Democracia
Uma democracia não está segura se o povo permitir o crescimento de um poder
privado até ao ponto em que se converta em mais potente que o próprio Estado
democrático. Em essência, isso é o fascismo.
Franklin D. Roosevelt
Um choque de culturas
O dramatismo que ontem (11.09) ofereciam os televisores convertia
as películas norte-americanas de ciência-ficção patrioteira, tipo «O Dia da
Independência» (essa ridícula adaptação de a Guerra dos Mundos, de H.G. Wells),
em patética fantasmagoria de papelão. Pois agora não se trata de nenhuma fantasia
tão pueril como heróica, mas sim de terror puro e duro, só que há escala planetária.

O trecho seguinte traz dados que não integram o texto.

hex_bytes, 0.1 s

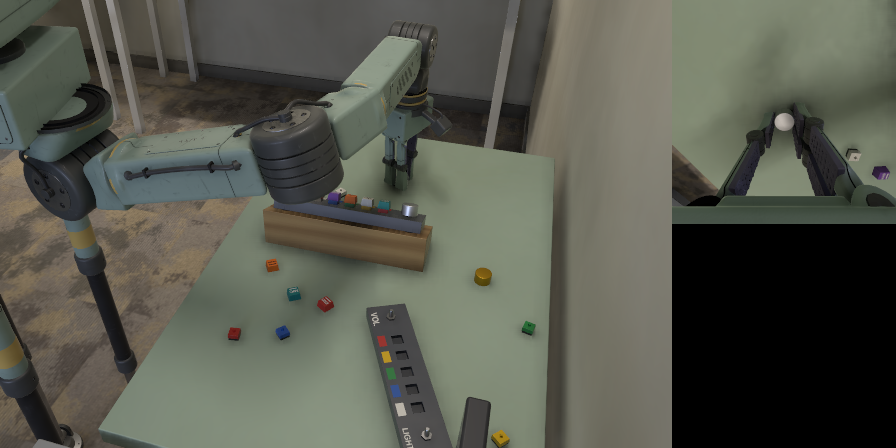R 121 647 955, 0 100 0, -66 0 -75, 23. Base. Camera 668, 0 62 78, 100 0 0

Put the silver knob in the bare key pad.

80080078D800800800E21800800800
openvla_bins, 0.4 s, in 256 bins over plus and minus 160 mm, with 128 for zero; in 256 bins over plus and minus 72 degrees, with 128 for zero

Agora os agressores não são alienígenas desalmados, mas apenas nossos semelhantes,
cidadãos ainda que adversários, que convivem connosco partilhando o mesmo planeta.
E agora não há heróis cinematográficos que nos possam salvar, nem a pompa majestática
da Casa Branca para nos levantar a moral recuperando a dignidade, mas apenas
um caos absurdo, digno da caneta de Shakespeare: um conto mediático narrado
por um idiota, cheio de ruído e de fúria, que carece por completo de significado.
Enrique Gil Calvo
El País, 12.09.01
Três lições para os Estados Unidos
O que há que dizer primeiro sobre os ataques de terça-feira
contra Nova Iorque e Washington é que demonstraram a vulnerabilidade dos Estados
Unidos, como a de qualquer sociedade moderna, face a um ataque decidido e preparado
inteligentemente. (...) A planificação [da defesa] sempre se baseou na suposição
dos planificadores de que o inimigo atacaria de uma forma simétrica às defesas
já implantadas ou que tinham previsto implantar. (...) O debate centrou-se por
completo em ataques de mísseis, de armas nucleares e de agentes químicos e biológicos.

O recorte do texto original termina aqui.